1 files changed, 178 insertions, 170 deletions
diff --git a/drivers/gpu/drm/i915/intel_engine_cs.c b/drivers/gpu/drm/i915/intel_engine_cs.c
index 236cd040f271..49fa43ff02ba 100644
--- a/drivers/gpu/drm/i915/intel_engine_cs.c
+++ b/drivers/gpu/drm/i915/intel_engine_cs.c
@@ -25,6 +25,7 @@
 #include <drm/drm_print.h>
 
 #include "i915_drv.h"
+#include "i915_reset.h"
 #include "intel_ringbuffer.h"
 #include "intel_lrc.h"
 
@@ -457,12 +458,6 @@ cleanup:
 void intel_engine_write_global_seqno(struct intel_engine_cs *engine, u32 seqno)
 {
 	intel_write_status_page(engine, I915_GEM_HWS_INDEX, seqno);
-
-	/* After manually advancing the seqno, fake the interrupt in case
-	 * there are any waiters for that seqno.
-	 */
-	intel_engine_wakeup(engine);
-
 	GEM_BUG_ON(intel_engine_get_seqno(engine) != seqno);
 }
 
@@ -479,53 +474,67 @@ static void intel_engine_init_execlist(struct intel_engine_cs *engine)

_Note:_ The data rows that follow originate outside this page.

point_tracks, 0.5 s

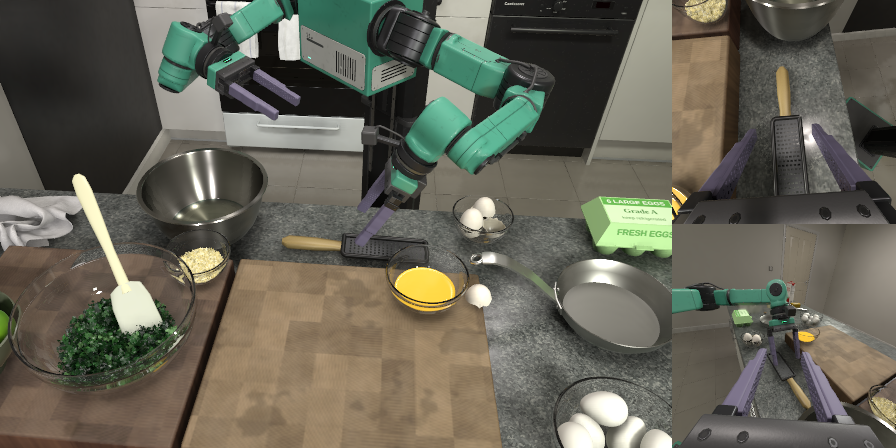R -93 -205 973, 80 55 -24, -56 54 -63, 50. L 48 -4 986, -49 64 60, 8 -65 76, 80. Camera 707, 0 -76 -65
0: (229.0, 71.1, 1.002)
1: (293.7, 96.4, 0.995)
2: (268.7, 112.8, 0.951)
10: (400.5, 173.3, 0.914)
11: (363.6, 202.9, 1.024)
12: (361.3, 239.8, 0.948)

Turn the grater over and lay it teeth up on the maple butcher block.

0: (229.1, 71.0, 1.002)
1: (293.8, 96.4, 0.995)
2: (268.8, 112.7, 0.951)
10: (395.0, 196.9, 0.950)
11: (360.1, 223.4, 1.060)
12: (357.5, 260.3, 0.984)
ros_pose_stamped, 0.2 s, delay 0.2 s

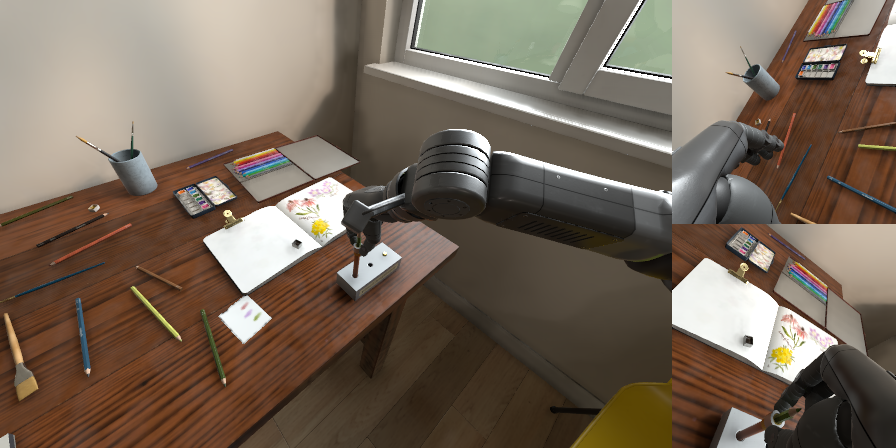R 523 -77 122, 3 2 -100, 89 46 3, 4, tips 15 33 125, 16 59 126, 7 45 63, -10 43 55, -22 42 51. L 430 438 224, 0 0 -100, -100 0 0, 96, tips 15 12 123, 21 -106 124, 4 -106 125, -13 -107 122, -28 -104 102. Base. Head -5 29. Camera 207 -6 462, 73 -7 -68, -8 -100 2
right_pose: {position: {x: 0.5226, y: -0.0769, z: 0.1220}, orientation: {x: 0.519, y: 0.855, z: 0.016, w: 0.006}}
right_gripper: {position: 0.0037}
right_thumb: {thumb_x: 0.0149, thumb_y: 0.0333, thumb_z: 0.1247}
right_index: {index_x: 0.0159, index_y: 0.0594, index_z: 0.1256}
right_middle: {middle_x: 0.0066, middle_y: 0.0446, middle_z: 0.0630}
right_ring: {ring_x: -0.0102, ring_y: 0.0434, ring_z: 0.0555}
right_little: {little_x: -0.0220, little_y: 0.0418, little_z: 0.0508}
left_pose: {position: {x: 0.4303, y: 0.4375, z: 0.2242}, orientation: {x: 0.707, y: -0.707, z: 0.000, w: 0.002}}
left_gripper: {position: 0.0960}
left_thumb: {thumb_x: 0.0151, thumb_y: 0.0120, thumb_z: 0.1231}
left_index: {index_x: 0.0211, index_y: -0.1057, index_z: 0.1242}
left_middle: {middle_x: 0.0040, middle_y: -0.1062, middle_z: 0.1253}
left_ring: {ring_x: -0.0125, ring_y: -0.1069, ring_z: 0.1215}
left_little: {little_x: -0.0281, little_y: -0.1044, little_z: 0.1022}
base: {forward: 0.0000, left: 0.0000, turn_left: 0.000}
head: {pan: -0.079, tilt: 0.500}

 	GEM_BUG_ON(!is_power_of_2(execlists_num_ports(execlists)));
 	GEM_BUG_ON(execlists_num_ports(execlists) > EXECLIST_MAX_PORTS);
 
-	execlists->queue_priority = INT_MIN;
+	execlists->queue_priority_hint = INT_MIN;
 	execlists->queue = RB_ROOT_CACHED;
 }
 
-/**
- * intel_engines_setup_common - setup engine state not requiring hw access
- * @engine: Engine to setup.
- *
- * Initializes @engine@ structure members shared between legacy and execlists
- * submission modes which do not require hardware access.
- *
- * Typically done early in the submission mode specific engine setup stage.
- */
-void intel_engine_setup_common(struct intel_engine_cs *engine)
-{
-	i915_timeline_init(engine->i915, &engine->timeline, engine->name);
-	i915_timeline_set_subclass(&engine->timeline, TIMELINE_ENGINE);
-
-	intel_engine_init_execlist(engine);
-	intel_engine_init_hangcheck(engine);
-	intel_engine_init_batch_pool(engine);
-	intel_engine_init_cmd_parser(engine);
-}
-
 static void cleanup_status_page(struct intel_engine_cs *engine)
 {
+	struct i915_vma *vma;
+
 	/* Prevent writes into HWSP after returning the page to the system */
 	intel_engine_set_hwsp_writemask(engine, ~0u);
 
-	if (HWS_NEEDS_PHYSICAL(engine->i915)) {
-		void *addr = fetch_and_zero(&engine->status_page.page_addr);
+	vma = fetch_and_zero(&engine->status_page.vma);
+	if (!vma)
+		return;
 
-		__free_page(virt_to_page(addr));
-	}
+	if (!HWS_NEEDS_PHYSICAL(engine->i915))
+		i915_vma_unpin(vma);
+
+	i915_gem_object_unpin_map(vma->obj);
+	__i915_gem_object_release_unless_active(vma->obj);
+}
+
+static int pin_ggtt_status_page(struct intel_engine_cs *engine,
+				struct i915_vma *vma)
+{
+	unsigned int flags;
+
+	flags = PIN_GLOBAL;
+	if (!HAS_LLC(engine->i915))
+		/*
+		 * On g33, we cannot place HWS above 256MiB, so
+		 * restrict its pinning to the low mappable arena.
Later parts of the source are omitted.